Saudi Arabia has always been a favorite destination of migrants from Pakistan. ...For Pakistan the flow of immigrants threatens a brain drain that the country can ill afford.

Pakistani graduates from the finest universities opt out of the country after completing their education and thus the investment in their education does not benefit the country. It is hoped that this will change and our investment in the education and training of these young men and women will return the favor to help Pakistan achieve its goals in the years to come”.

It is true that Saudi Arabia and the UAE, among others, have been hosting millions of Pakistanis as expatriates. Workers’ remittances from this region and elsewhere constitute the mainstay of country’s foreign exchange proceeds as farming is the mainstay of our rural economy.

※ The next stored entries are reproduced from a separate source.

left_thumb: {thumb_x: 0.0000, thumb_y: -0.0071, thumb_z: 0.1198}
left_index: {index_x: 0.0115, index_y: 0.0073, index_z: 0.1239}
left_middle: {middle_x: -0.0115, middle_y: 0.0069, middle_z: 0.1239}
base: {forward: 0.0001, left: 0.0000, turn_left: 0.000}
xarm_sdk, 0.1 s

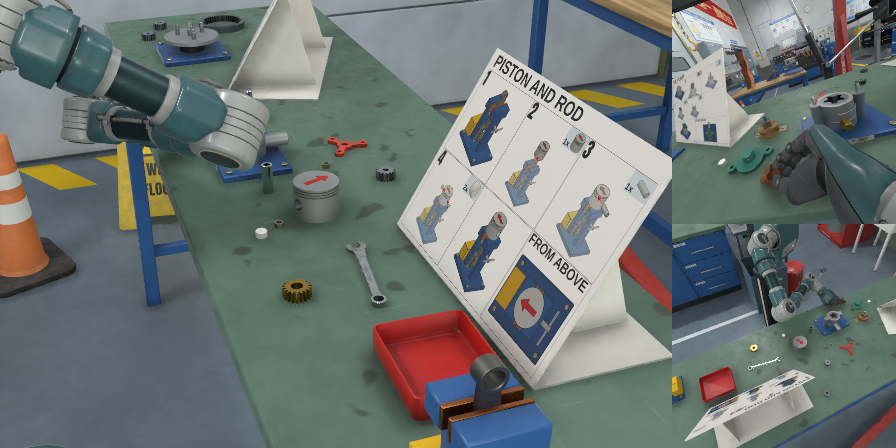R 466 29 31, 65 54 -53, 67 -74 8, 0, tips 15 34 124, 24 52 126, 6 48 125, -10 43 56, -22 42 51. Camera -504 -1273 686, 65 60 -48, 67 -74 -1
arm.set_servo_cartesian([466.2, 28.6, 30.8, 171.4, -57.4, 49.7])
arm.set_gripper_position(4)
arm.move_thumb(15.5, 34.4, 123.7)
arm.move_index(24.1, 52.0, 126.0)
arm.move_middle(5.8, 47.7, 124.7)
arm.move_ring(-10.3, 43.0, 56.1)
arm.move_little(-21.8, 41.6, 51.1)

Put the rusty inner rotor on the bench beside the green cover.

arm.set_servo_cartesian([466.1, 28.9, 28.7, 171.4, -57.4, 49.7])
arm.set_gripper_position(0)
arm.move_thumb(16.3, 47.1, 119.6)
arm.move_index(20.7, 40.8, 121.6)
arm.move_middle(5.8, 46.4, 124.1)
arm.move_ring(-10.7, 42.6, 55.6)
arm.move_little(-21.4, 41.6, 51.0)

But I really do not know whether or not the semi-skilled or unskilled workforce hailing from Pakistan and working abroad really fits the definition of ‘brain drain’.

In Pakistan’s case, however, the ‘brain drain’ phenomenon is a deeply complex issue driven by various factors. The main reasons behind brain drain in Pakistan are higher population growth rate, limited job opportunities, growing political instability and better living standards abroad.

Although the writer has articulated a well-meaning argument, he, unfortunately, appears over-optimistic or too ready to believe that good things will happen in the country in the near future. Nevertheless, I’m happy that the writer has at least tried to show us a light at the end of the tunnel.